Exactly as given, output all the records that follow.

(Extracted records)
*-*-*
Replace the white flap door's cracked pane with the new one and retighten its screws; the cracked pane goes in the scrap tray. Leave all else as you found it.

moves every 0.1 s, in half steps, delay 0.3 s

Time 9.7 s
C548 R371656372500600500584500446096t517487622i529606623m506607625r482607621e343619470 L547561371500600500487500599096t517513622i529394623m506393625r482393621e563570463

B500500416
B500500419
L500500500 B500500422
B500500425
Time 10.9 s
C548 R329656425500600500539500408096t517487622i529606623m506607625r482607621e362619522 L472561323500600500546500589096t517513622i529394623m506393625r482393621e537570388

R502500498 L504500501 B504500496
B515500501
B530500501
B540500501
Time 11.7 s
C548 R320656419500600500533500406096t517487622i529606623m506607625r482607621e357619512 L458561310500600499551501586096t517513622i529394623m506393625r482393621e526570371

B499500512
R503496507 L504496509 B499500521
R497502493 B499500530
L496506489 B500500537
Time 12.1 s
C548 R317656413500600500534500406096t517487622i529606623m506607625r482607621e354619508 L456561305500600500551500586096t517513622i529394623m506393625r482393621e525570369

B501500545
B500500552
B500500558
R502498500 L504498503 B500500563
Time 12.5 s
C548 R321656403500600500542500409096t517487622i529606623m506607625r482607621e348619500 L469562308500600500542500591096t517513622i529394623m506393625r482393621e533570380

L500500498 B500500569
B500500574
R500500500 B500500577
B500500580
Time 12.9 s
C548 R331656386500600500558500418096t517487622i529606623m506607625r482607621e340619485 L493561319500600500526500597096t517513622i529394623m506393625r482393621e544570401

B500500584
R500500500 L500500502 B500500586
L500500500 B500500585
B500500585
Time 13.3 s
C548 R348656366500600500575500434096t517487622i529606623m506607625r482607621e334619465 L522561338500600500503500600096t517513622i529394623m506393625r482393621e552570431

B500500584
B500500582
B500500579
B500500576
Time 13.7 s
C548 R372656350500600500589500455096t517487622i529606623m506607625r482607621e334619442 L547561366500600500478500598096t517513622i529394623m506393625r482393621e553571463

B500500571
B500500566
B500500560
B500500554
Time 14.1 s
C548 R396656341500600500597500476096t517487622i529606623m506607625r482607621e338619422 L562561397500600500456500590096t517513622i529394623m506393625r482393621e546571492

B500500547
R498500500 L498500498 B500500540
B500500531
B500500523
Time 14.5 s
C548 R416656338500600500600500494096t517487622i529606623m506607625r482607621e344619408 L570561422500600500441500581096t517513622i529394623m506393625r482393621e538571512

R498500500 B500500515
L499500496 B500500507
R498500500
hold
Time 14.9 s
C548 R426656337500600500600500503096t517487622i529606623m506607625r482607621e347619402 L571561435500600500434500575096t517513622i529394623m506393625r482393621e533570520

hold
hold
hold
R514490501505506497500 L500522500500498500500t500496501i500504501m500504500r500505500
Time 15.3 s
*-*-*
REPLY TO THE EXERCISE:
Replace the white flap door's cracked pane with the new one and retighten its screws; the cracked pane goes in the scrap tray. Leave all else as you found it.

moves every 0.1 s, in half steps, delay 0.3 s

Time 9.7 s
C548 R371656372500600500584500446096t517487622i529606623m506607625r482607621e343619470 L547561371500600500487500599096t517513622i529394623m506393625r482393621e563570463

B500500416
B500500419
L500500500 B500500422
B500500425
Time 10.9 s
C548 R329656425500600500539500408096t517487622i529606623m506607625r482607621e362619522 L472561323500600500546500589096t517513622i529394623m506393625r482393621e537570388

R502500498 L504500501 B504500496
B515500501
B530500501
B540500501
Time 11.7 s
C548 R320656419500600500533500406096t517487622i529606623m506607625r482607621e357619512 L458561310500600499551501586096t517513622i529394623m506393625r482393621e526570371

B499500512
R503496507 L504496509 B499500521
R497502493 B499500530
L496506489 B500500537
Time 12.1 s
C548 R317656413500600500534500406096t517487622i529606623m506607625r482607621e354619508 L456561305500600500551500586096t517513622i529394623m506393625r482393621e525570369

B501500545
B500500552
B500500558
R502498500 L504498503 B500500563
Time 12.5 s
C548 R321656403500600500542500409096t517487622i529606623m506607625r482607621e348619500 L469562308500600500542500591096t517513622i529394623m506393625r482393621e533570380

L500500498 B500500569
B500500574
R500500500 B500500577
B500500580
Time 12.9 s
C548 R331656386500600500558500418096t517487622i529606623m506607625r482607621e340619485 L493561319500600500526500597096t517513622i529394623m506393625r482393621e544570401

B500500584
R500500500 L500500502 B500500586
L500500500 B500500585
B500500585
Time 13.3 s
C548 R348656366500600500575500434096t517487622i529606623m506607625r482607621e334619465 L522561338500600500503500600096t517513622i529394623m506393625r482393621e552570431

B500500584
B500500582
B500500579
B500500576
Time 13.7 s
C548 R372656350500600500589500455096t517487622i529606623m506607625r482607621e334619442 L547561366500600500478500598096t517513622i529394623m506393625r482393621e553571463

B500500571
B500500566
B500500560
B500500554
Time 14.1 s
C548 R396656341500600500597500476096t517487622i529606623m506607625r482607621e338619422 L562561397500600500456500590096t517513622i529394623m506393625r482393621e546571492

B500500547
R498500500 L498500498 B500500540
B500500531
B500500523
Time 14.5 s
C548 R416656338500600500600500494096t517487622i529606623m506607625r482607621e344619408 L570561422500600500441500581096t517513622i529394623m506393625r482393621e538571512

R498500500 B500500515
L499500496 B500500507
R498500500
hold
Time 14.9 s
C548 R426656337500600500600500503096t517487622i529606623m506607625r482607621e347619402 L571561435500600500434500575096t517513622i529394623m506393625r482393621e533570520

hold
hold
hold
R514490501505506497500 L500522500500498500500t500496501i500504501m500504500r500505500
Time 15.3 s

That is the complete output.